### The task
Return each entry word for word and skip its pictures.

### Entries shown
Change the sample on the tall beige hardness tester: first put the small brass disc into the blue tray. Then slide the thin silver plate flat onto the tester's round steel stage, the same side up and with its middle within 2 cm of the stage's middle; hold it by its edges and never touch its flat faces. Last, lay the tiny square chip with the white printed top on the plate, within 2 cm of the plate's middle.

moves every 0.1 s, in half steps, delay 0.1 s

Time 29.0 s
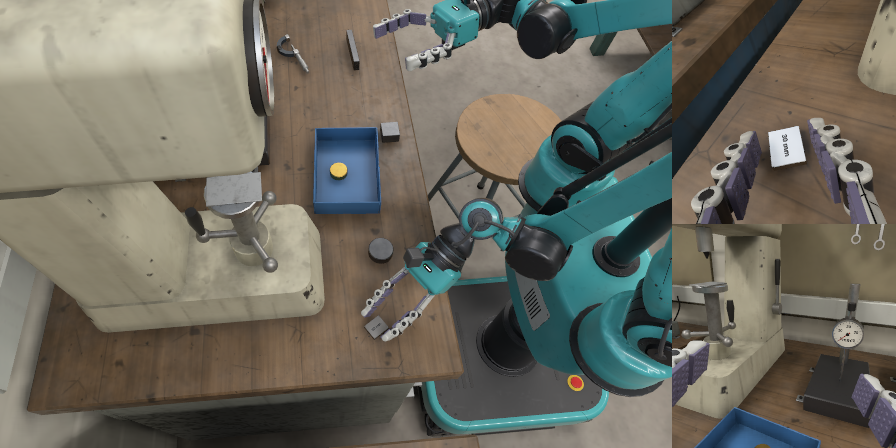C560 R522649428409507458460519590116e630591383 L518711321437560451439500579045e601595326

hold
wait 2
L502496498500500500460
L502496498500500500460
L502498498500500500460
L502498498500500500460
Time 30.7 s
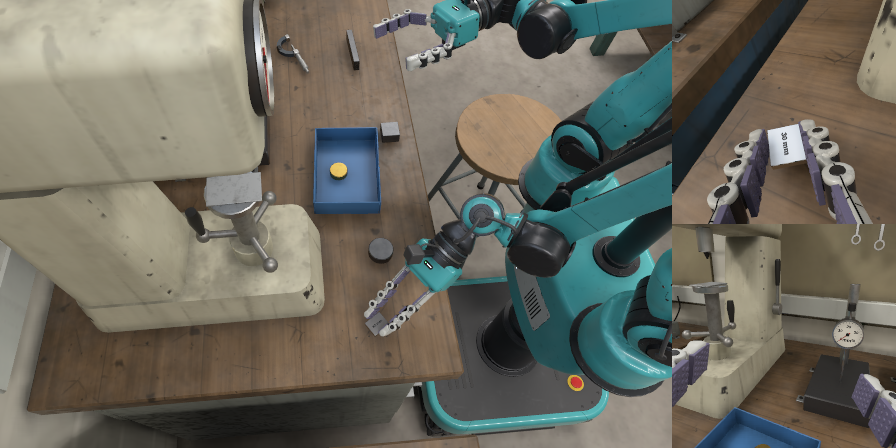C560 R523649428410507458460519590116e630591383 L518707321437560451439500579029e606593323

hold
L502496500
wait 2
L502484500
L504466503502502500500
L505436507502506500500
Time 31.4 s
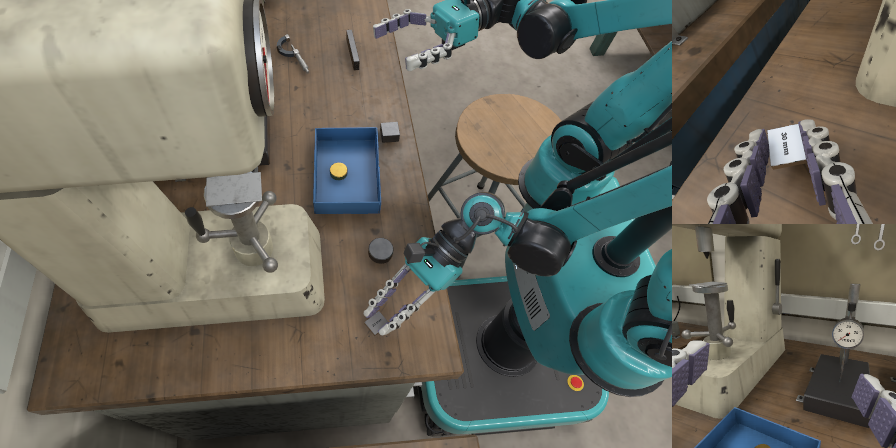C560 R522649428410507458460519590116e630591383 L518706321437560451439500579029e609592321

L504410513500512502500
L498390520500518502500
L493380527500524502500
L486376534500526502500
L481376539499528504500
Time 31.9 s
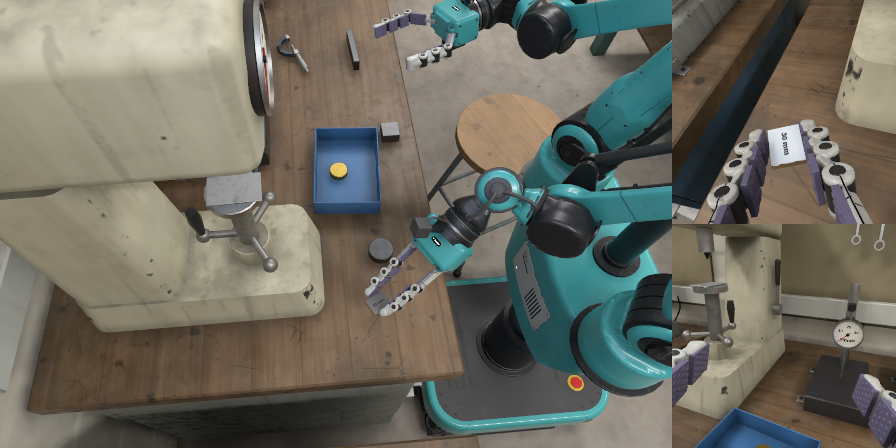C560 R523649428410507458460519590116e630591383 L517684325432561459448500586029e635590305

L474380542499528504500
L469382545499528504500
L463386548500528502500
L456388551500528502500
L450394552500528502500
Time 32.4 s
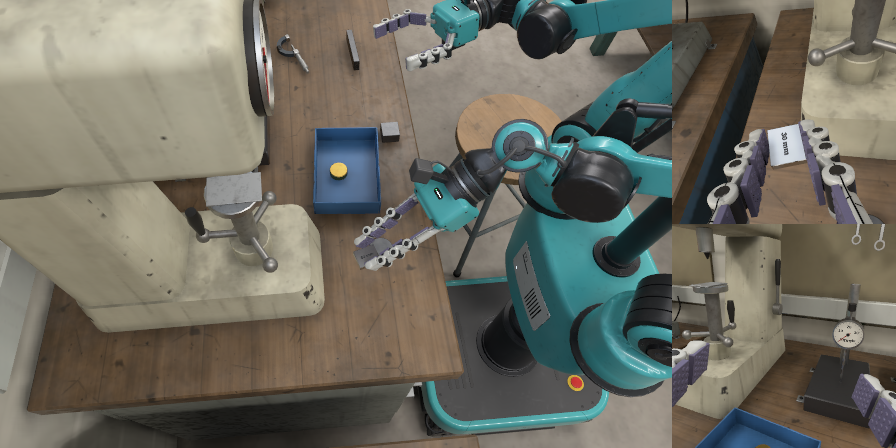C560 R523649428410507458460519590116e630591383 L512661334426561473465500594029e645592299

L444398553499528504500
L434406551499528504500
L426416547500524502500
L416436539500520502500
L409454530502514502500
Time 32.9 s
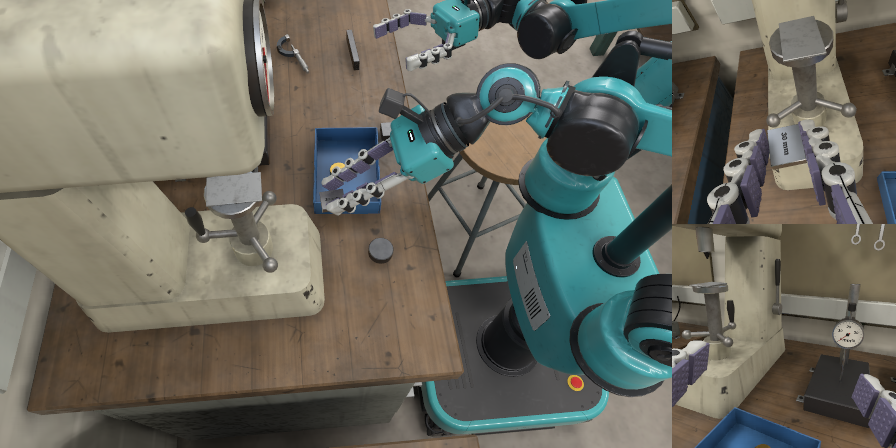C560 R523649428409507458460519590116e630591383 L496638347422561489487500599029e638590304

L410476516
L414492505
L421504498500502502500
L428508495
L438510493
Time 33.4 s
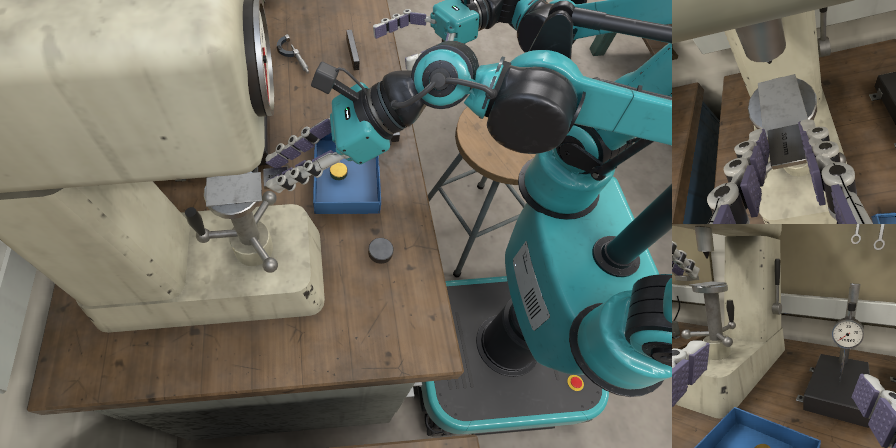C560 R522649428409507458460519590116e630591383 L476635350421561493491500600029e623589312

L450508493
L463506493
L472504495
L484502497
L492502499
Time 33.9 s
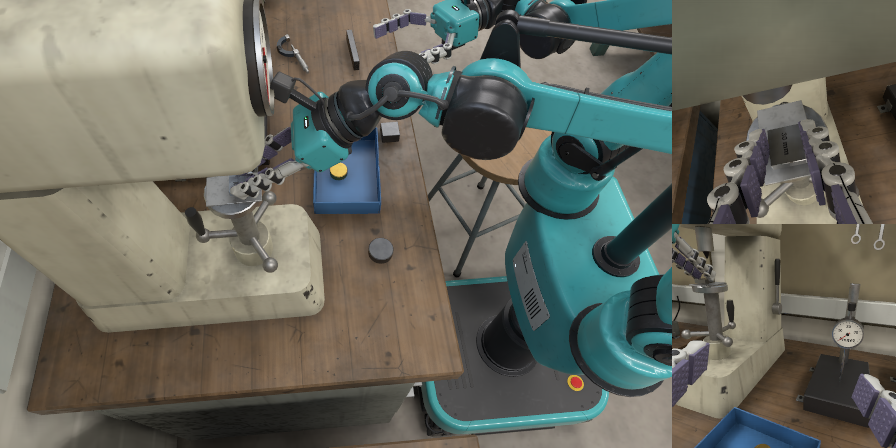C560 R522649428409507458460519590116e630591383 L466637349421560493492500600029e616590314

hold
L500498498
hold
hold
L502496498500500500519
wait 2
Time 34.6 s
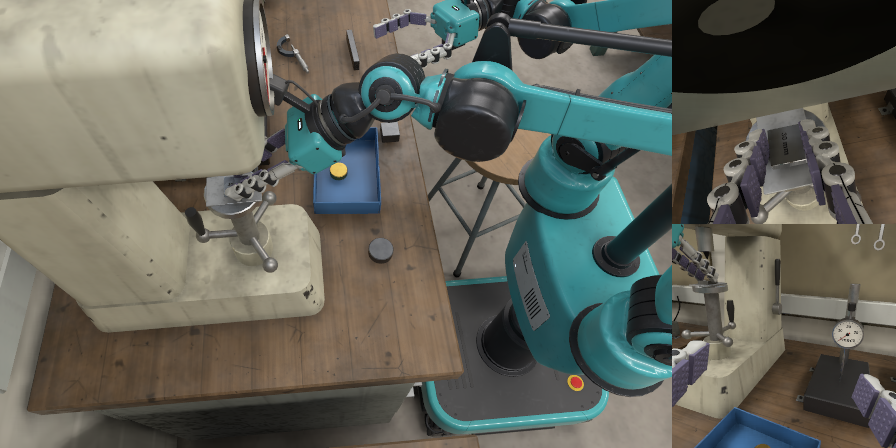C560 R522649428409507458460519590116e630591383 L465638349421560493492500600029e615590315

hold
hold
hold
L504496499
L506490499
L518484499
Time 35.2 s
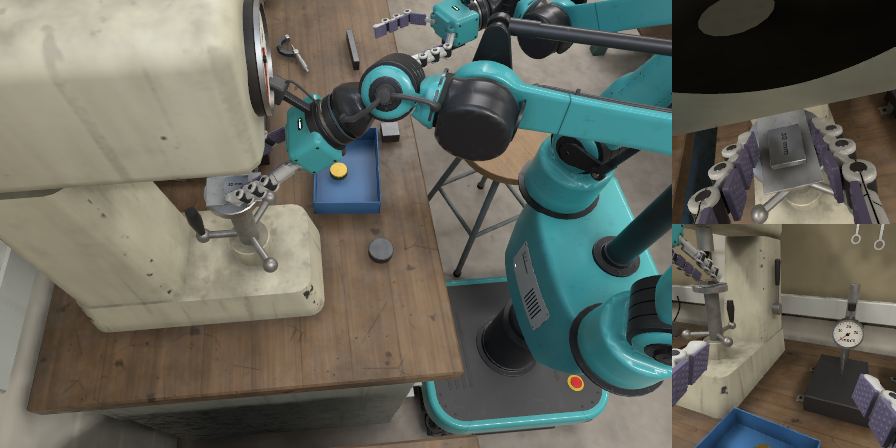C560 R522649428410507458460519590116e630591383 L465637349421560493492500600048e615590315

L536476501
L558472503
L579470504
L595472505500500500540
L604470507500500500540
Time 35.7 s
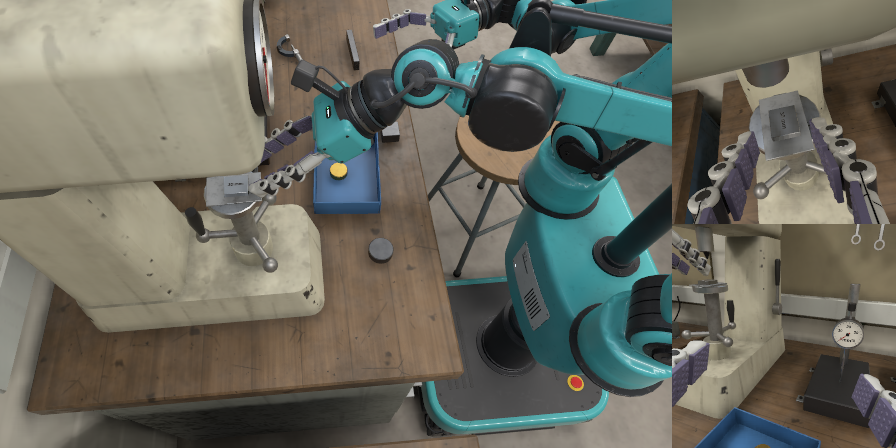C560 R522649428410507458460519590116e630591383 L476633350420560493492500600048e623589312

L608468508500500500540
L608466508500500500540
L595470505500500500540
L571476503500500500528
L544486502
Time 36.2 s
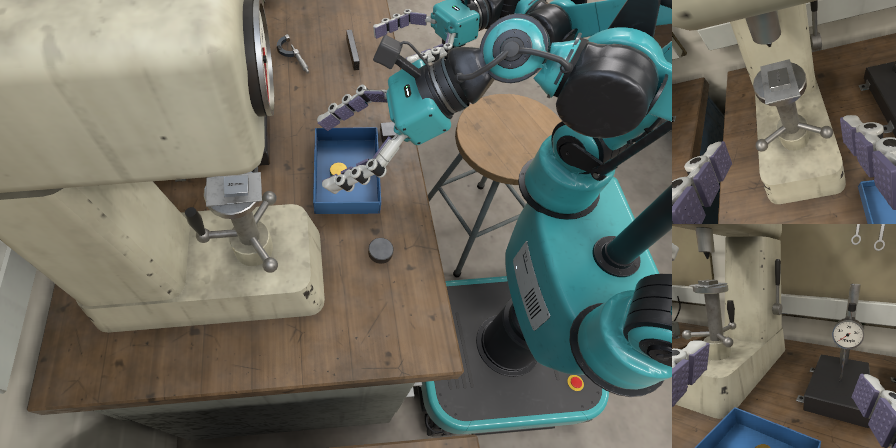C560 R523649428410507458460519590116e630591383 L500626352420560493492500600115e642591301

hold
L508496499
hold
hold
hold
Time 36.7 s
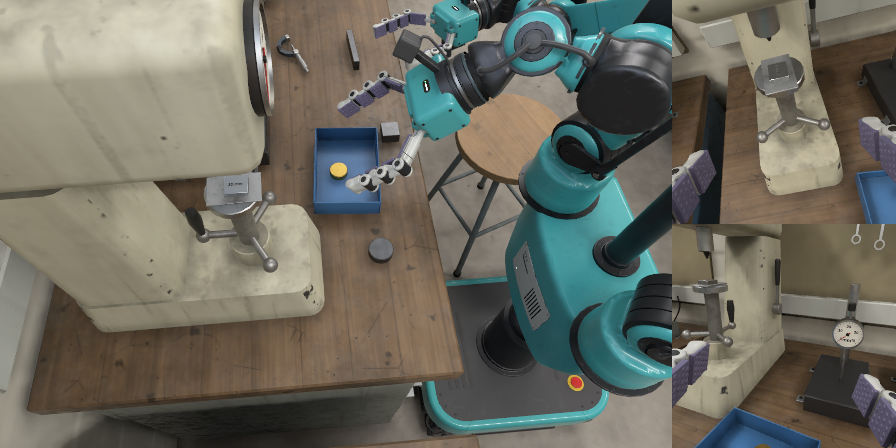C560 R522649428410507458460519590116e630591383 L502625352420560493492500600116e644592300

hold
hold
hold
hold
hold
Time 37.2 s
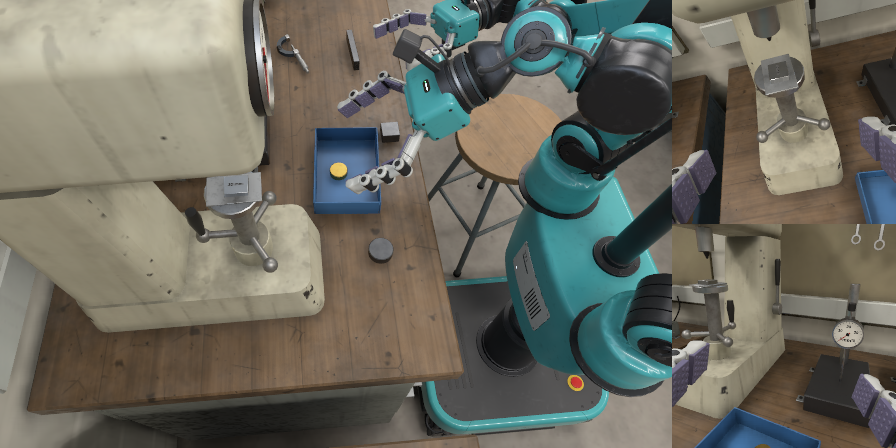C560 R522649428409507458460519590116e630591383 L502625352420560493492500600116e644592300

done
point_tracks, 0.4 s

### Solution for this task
Change the sample on the tall beige hardness tester: first put the small brass disc into the blue tray. Then slide the thin silver plate flat onto the tester's round steel stage, the same side up and with its middle within 2 cm of the stage's middle; hold it by its edges and never touch its flat faces. Last, lay the tiny square chip with the white printed top on the plate, within 2 cm of the plate's middle.

moves every 0.1 s, in half steps, delay 0.1 s

Time 29.0 s
C560 R522649428409507458460519590116e630591383 L518711321437560451439500579045e601595326

hold
wait 2
L502496498500500500460
L502496498500500500460
L502498498500500500460
L502498498500500500460
Time 30.7 s
C560 R523649428410507458460519590116e630591383 L518707321437560451439500579029e606593323

hold
L502496500
wait 2
L502484500
L504466503502502500500
L505436507502506500500
Time 31.4 s
C560 R522649428410507458460519590116e630591383 L518706321437560451439500579029e609592321

L504410513500512502500
L498390520500518502500
L493380527500524502500
L486376534500526502500
L481376539499528504500
Time 31.9 s
C560 R523649428410507458460519590116e630591383 L517684325432561459448500586029e635590305

L474380542499528504500
L469382545499528504500
L463386548500528502500
L456388551500528502500
L450394552500528502500
Time 32.4 s
C560 R523649428410507458460519590116e630591383 L512661334426561473465500594029e645592299

L444398553499528504500
L434406551499528504500
L426416547500524502500
L416436539500520502500
L409454530502514502500
Time 32.9 s
C560 R523649428409507458460519590116e630591383 L496638347422561489487500599029e638590304

L410476516
L414492505
L421504498500502502500
L428508495
L438510493
Time 33.4 s
C560 R522649428409507458460519590116e630591383 L476635350421561493491500600029e623589312

L450508493
L463506493
L472504495
L484502497
L492502499
Time 33.9 s
C560 R522649428409507458460519590116e630591383 L466637349421560493492500600029e616590314

hold
L500498498
hold
hold
L502496498500500500519
wait 2
Time 34.6 s
C560 R522649428409507458460519590116e630591383 L465638349421560493492500600029e615590315

hold
hold
hold
L504496499
L506490499
L518484499
Time 35.2 s
C560 R522649428410507458460519590116e630591383 L465637349421560493492500600048e615590315

L536476501
L558472503
L579470504
L595472505500500500540
L604470507500500500540
Time 35.7 s
C560 R522649428410507458460519590116e630591383 L476633350420560493492500600048e623589312

L608468508500500500540
L608466508500500500540
L595470505500500500540
L571476503500500500528
L544486502
Time 36.2 s
C560 R523649428410507458460519590116e630591383 L500626352420560493492500600115e642591301

hold
L508496499
hold
hold
hold
Time 36.7 s
C560 R522649428410507458460519590116e630591383 L502625352420560493492500600116e644592300

hold
hold
hold
hold
hold
Time 37.2 s
C560 R522649428409507458460519590116e630591383 L502625352420560493492500600116e644592300

done
point_tracks, 0.4 s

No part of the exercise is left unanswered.